Because the output is a geostatistical layer, it’s dynamic, meaning you can change its output type as prediction, errors of prediction, probability or quantile. Or you can even go back into the geostatistical layer and change the parameters if you don’t like the optimized output.

There is a science and art to kriging.

It’s not only how you pick your model from a semivariogram, but also how you set up the number of bins and other settings. This is the **art of kriging**.

When you represent your kriging surface, such as choosing the number of intervals, it can give a different impression on the results. While more classes gives more detail, the data classification method (such as quantile or equal interval) arranges your data differently.

### The Prediction Is Strong in Kriging

Spatial prediction involves some component of randomness. This is crucial with geostatistics when you’re making inferences on a data set.

Your kriging weights are estimated from the variogram. More specifically, it’s derived from the model you choose. The quality of the estimate surface is reflected in the quality of the weights. You want weights that give an unbiased prediction and the smallest variance.

In other words, kriging finds the spatial pattern. It then predicts unknown values based on that spatial pattern. With these predictions, kriging generates a measure of error or uncertainty. This means that you can estimate confidence in the prediction surface they are true not because of random chance.

Because not only do you customize your mathematical function to build one, but you also use the power of statistical analysis – namely the semivariogram.

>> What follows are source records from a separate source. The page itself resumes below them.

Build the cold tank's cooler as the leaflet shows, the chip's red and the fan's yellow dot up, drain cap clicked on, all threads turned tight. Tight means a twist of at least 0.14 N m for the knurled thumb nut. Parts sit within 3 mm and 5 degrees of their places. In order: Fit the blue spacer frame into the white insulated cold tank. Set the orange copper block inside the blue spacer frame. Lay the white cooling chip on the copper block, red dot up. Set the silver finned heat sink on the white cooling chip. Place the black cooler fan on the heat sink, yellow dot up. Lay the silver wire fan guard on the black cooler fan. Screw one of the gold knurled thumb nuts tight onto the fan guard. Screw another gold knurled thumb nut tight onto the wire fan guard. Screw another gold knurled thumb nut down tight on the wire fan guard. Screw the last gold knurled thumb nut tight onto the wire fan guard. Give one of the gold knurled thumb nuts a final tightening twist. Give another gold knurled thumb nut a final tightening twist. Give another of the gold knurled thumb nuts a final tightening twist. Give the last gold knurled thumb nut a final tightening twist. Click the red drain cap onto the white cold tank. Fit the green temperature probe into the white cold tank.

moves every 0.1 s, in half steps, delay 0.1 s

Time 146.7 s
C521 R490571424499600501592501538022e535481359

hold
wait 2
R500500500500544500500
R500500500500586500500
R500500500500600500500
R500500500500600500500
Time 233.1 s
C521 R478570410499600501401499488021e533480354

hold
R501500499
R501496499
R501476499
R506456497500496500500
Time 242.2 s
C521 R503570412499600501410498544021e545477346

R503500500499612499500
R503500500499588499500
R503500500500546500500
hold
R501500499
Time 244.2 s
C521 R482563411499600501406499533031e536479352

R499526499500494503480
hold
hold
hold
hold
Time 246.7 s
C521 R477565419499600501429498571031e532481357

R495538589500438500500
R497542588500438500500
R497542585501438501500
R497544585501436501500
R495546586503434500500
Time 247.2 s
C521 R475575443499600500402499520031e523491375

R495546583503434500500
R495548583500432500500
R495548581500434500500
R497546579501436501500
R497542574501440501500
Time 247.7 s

Kriging is a geostatistics method that predicts the value in a geographic area given a set of measurements. It’s used in mining, soil, geology and environmental science.

There’s no one cookie-cutter methodology that works for everyone. As it relates to your data, only you can decide what those settings are and how best to generate a prediction surface.

Great article, excellent explanation, congratulations, cheers from Bolivia

Great article, first time I have seen very clear text about this theme… I have just one question, its about “Step1 Select Either Kriging/Co-Kriging”/ When we add covariance (elevation) is it possible with DEM, just to add DEM for DataSet2.

Thanks

ALEX

Thanks alot this helped me a lot

Is it true that kriging uses the fitted model on variogram to create the weight for the points?

thanks a lot

please, can you tell me how can I calculate the number of lags?

Esri has an approach by using the Average Nearest Neighbor tool. This can help find the average distance between points.

Well explained.. Thanks a lot.

But one aspect about using the results (the sill, nugget, range) from variogram model in kriging need more light. How do we utilize the variogram model results to select kriging parameters for prediction?